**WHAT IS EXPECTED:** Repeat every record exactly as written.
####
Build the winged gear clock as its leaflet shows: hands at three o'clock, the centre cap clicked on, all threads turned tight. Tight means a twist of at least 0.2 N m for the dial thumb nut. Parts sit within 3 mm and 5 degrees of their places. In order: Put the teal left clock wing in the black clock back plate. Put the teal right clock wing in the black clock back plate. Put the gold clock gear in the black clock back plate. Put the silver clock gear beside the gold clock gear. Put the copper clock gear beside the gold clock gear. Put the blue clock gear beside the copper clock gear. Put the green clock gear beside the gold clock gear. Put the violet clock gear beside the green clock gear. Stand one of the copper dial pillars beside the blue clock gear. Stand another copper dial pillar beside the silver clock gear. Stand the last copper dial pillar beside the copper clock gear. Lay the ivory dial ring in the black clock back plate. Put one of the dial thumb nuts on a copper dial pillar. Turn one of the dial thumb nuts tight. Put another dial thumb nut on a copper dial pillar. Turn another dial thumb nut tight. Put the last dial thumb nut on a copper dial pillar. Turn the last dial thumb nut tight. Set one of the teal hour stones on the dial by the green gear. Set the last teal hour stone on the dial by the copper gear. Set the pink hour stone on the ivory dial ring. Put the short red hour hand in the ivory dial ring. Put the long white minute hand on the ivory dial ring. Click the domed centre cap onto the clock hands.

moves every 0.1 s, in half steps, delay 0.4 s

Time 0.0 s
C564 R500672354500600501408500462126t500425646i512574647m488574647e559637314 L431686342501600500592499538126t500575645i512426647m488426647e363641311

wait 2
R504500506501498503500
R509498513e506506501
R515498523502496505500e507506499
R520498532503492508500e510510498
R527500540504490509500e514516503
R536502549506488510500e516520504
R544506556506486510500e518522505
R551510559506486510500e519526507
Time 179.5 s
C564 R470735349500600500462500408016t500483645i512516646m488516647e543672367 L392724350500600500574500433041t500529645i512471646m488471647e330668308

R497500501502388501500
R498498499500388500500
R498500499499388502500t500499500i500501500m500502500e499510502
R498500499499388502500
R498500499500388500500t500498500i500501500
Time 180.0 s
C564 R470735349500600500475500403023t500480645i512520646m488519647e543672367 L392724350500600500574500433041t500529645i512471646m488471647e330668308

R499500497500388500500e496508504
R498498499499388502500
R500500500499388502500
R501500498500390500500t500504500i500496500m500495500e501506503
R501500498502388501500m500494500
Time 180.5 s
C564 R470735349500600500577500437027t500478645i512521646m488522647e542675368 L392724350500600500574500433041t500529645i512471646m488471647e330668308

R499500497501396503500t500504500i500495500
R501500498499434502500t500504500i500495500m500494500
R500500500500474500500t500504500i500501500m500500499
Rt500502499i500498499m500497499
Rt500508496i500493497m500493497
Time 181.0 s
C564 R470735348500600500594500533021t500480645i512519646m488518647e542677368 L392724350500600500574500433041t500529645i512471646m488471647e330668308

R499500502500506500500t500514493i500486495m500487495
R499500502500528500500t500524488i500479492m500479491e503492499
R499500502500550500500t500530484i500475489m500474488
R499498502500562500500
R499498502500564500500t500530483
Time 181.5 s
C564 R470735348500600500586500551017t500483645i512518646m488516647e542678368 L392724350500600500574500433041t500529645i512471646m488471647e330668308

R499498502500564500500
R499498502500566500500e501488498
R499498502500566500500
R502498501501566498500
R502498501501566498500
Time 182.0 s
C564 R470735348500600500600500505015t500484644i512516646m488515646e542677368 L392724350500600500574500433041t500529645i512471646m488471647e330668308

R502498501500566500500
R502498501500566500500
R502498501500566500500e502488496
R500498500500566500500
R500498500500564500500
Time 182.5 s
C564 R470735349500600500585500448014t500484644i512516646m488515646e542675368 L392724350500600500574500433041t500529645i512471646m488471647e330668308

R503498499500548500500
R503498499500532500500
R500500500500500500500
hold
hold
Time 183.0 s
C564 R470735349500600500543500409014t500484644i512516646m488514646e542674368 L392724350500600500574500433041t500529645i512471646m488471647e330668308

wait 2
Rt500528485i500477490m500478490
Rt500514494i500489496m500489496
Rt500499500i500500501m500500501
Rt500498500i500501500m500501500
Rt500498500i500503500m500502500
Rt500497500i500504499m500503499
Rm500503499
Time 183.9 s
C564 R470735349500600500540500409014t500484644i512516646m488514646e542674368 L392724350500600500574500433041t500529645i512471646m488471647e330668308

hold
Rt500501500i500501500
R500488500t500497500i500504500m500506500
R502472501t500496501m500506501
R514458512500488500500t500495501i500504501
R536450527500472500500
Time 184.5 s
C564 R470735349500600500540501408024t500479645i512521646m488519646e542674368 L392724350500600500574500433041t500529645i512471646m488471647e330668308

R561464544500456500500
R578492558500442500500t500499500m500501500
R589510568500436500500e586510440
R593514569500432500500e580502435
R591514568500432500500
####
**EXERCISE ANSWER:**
Build the winged gear clock as its leaflet shows: hands at three o'clock, the centre cap clicked on, all threads turned tight. Tight means a twist of at least 0.2 N m for the dial thumb nut. Parts sit within 3 mm and 5 degrees of their places. In order: Put the teal left clock wing in the black clock back plate. Put the teal right clock wing in the black clock back plate. Put the gold clock gear in the black clock back plate. Put the silver clock gear beside the gold clock gear. Put the copper clock gear beside the gold clock gear. Put the blue clock gear beside the copper clock gear. Put the green clock gear beside the gold clock gear. Put the violet clock gear beside the green clock gear. Stand one of the copper dial pillars beside the blue clock gear. Stand another copper dial pillar beside the silver clock gear. Stand the last copper dial pillar beside the copper clock gear. Lay the ivory dial ring in the black clock back plate. Put one of the dial thumb nuts on a copper dial pillar. Turn one of the dial thumb nuts tight. Put another dial thumb nut on a copper dial pillar. Turn another dial thumb nut tight. Put the last dial thumb nut on a copper dial pillar. Turn the last dial thumb nut tight. Set one of the teal hour stones on the dial by the green gear. Set the last teal hour stone on the dial by the copper gear. Set the pink hour stone on the ivory dial ring. Put the short red hour hand in the ivory dial ring. Put the long white minute hand on the ivory dial ring. Click the domed centre cap onto the clock hands.

moves every 0.1 s, in half steps, delay 0.4 s

Time 0.0 s
C564 R500672354500600501408500462126t500425646i512574647m488574647e559637314 L431686342501600500592499538126t500575645i512426647m488426647e363641311

wait 2
R504500506501498503500
R509498513e506506501
R515498523502496505500e507506499
R520498532503492508500e510510498
R527500540504490509500e514516503
R536502549506488510500e516520504
R544506556506486510500e518522505
R551510559506486510500e519526507
Time 179.5 s
C564 R470735349500600500462500408016t500483645i512516646m488516647e543672367 L392724350500600500574500433041t500529645i512471646m488471647e330668308

R497500501502388501500
R498498499500388500500
R498500499499388502500t500499500i500501500m500502500e499510502
R498500499499388502500
R498500499500388500500t500498500i500501500
Time 180.0 s
C564 R470735349500600500475500403023t500480645i512520646m488519647e543672367 L392724350500600500574500433041t500529645i512471646m488471647e330668308

R499500497500388500500e496508504
R498498499499388502500
R500500500499388502500
R501500498500390500500t500504500i500496500m500495500e501506503
R501500498502388501500m500494500
Time 180.5 s
C564 R470735349500600500577500437027t500478645i512521646m488522647e542675368 L392724350500600500574500433041t500529645i512471646m488471647e330668308

R499500497501396503500t500504500i500495500
R501500498499434502500t500504500i500495500m500494500
R500500500500474500500t500504500i500501500m500500499
Rt500502499i500498499m500497499
Rt500508496i500493497m500493497
Time 181.0 s
C564 R470735348500600500594500533021t500480645i512519646m488518647e542677368 L392724350500600500574500433041t500529645i512471646m488471647e330668308

R499500502500506500500t500514493i500486495m500487495
R499500502500528500500t500524488i500479492m500479491e503492499
R499500502500550500500t500530484i500475489m500474488
R499498502500562500500
R499498502500564500500t500530483
Time 181.5 s
C564 R470735348500600500586500551017t500483645i512518646m488516647e542678368 L392724350500600500574500433041t500529645i512471646m488471647e330668308

R499498502500564500500
R499498502500566500500e501488498
R499498502500566500500
R502498501501566498500
R502498501501566498500
Time 182.0 s
C564 R470735348500600500600500505015t500484644i512516646m488515646e542677368 L392724350500600500574500433041t500529645i512471646m488471647e330668308

R502498501500566500500
R502498501500566500500
R502498501500566500500e502488496
R500498500500566500500
R500498500500564500500
Time 182.5 s
C564 R470735349500600500585500448014t500484644i512516646m488515646e542675368 L392724350500600500574500433041t500529645i512471646m488471647e330668308

R503498499500548500500
R503498499500532500500
R500500500500500500500
hold
hold
Time 183.0 s
C564 R470735349500600500543500409014t500484644i512516646m488514646e542674368 L392724350500600500574500433041t500529645i512471646m488471647e330668308

wait 2
Rt500528485i500477490m500478490
Rt500514494i500489496m500489496
Rt500499500i500500501m500500501
Rt500498500i500501500m500501500
Rt500498500i500503500m500502500
Rt500497500i500504499m500503499
Rm500503499
Time 183.9 s
C564 R470735349500600500540500409014t500484644i512516646m488514646e542674368 L392724350500600500574500433041t500529645i512471646m488471647e330668308

hold
Rt500501500i500501500
R500488500t500497500i500504500m500506500
R502472501t500496501m500506501
R514458512500488500500t500495501i500504501
R536450527500472500500
Time 184.5 s
C564 R470735349500600500540501408024t500479645i512521646m488519646e542674368 L392724350500600500574500433041t500529645i512471646m488471647e330668308

R561464544500456500500
R578492558500442500500t500499500m500501500
R589510568500436500500e586510440
R593514569500432500500e580502435
R591514568500432500500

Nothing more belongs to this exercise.